Increasing materials' response to two-photon NIR light via self-immolative dendritic scaffolds.

Photoactivation using two photons of NIR allows non-invasive biological manipulation. We applied the principle of dendritic amplification to improve the materials' sensitivity to NIR light. Light induced uncaging or release of L-glutamic acid was 2.8 fold higher when incorporating 4-bromo-7-hydroxycoumarin (Bhc) with self-immolative dendrimers compared with Bhc directly conjugated to L-glutamic acid.

A Single UV or Near IR Triggering Event Leads to Polymer Degradation into Small Molecules.

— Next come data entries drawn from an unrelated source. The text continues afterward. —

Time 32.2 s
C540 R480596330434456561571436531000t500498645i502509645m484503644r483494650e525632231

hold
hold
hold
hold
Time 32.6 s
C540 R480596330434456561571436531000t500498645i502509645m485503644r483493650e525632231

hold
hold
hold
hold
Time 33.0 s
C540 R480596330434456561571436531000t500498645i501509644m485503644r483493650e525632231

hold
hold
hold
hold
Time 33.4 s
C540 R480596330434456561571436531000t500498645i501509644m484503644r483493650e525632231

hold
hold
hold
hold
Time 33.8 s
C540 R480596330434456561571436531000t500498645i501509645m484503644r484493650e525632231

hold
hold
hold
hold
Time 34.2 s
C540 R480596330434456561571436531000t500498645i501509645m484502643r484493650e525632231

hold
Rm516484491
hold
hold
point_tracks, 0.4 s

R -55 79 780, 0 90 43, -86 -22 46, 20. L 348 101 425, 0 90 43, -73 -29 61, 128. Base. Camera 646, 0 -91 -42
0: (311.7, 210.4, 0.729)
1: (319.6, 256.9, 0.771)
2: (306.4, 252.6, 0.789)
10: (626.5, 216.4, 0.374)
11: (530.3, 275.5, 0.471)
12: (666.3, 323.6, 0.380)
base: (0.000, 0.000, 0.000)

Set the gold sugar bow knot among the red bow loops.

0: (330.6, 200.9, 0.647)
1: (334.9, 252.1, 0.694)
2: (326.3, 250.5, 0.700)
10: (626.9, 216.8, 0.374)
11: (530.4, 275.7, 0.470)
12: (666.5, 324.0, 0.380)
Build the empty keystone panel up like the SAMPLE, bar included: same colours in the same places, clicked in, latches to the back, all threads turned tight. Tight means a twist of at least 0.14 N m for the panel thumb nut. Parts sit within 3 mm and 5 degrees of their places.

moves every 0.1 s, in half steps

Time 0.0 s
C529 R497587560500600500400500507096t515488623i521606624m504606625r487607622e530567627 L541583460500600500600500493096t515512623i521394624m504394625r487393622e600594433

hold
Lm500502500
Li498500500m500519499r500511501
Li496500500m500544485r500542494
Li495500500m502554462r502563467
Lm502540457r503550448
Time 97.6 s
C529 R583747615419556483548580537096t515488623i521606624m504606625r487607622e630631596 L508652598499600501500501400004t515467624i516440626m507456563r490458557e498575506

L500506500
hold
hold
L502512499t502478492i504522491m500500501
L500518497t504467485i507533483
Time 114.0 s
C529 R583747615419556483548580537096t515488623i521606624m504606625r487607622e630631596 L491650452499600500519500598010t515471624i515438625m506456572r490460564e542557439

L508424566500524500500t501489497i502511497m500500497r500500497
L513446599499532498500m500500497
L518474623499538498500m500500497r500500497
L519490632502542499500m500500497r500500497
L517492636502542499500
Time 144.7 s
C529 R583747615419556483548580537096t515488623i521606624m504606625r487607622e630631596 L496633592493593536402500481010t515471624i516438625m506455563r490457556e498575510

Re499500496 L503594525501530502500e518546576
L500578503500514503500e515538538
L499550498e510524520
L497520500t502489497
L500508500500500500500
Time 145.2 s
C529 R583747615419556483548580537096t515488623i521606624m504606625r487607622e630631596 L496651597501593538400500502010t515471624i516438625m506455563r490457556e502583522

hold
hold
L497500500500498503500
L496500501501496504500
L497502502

We report two polymers with UV- and NIR-removable end caps that respond to a single light activated event by complete cleavage of the polymer backbone via a self-immolative mechanism. Two photocleavable protecting groups were used to cap the polymers; o-nitrobenzyl alcohol (ONB) and bromo-coumarin (Bhc). GPC and (1)H NMR confirmed complete degradation of the ONB-containing polymer in response to UV. The polymers were formulated into nanoparticles; fluorescence measurements of encapsulated Nile red confirmed release upon photolysis of the endcaps. Contrary to previous work using a similar backbone structure that degrades upon hydrolysis, here, the disassembly process and burst release of the payload are only activated on demand, illustrating the powerful capacity of light to trigger release from polymeric nanoparticles. Our design allows the signal to be amplified in a domino effect to fully degrade the polymer into small molecules. Thus, polymers and nanoparticles can reach maximal degradation without having to use intense and/or long periods of irradiation.

Low power, biologically benign NIR light triggers polymer disassembly.

Near infrared (NIR) irradiation can penetrate up to 10 cm deep into tissues and be remotely applied with high spatial and temporal precision. Despite its potential for various medical and biological applications, there is a dearth of biomaterials that are responsive at this wavelength region. Herein we report a polymeric material that is able to disassemble in response to biologically benign levels of NIR irradiation upon two-photon absorption. The design relies on the photolysis of the multiple pendant 4-bromo7-hydroxycoumarin protecting groups to trigger a cascade of cyclization and rearrangement reactions leading to the degradation of the polymer backbone. The new material undergoes a 50% Mw loss after 25 sec of ultraviolet (UV) irradiation by single photon absorption and 21 min of NIR irradiation via two-photon absorption. Most importantly, even NIR irradiation at biologically benign laser power is sufficient to cause significant polymer disassembly. Furthermore, this material is well tolerated by cells both before and after degradation. These results demonstrate for the first time a NIR sensitive material with potential to be used for in vivo applications.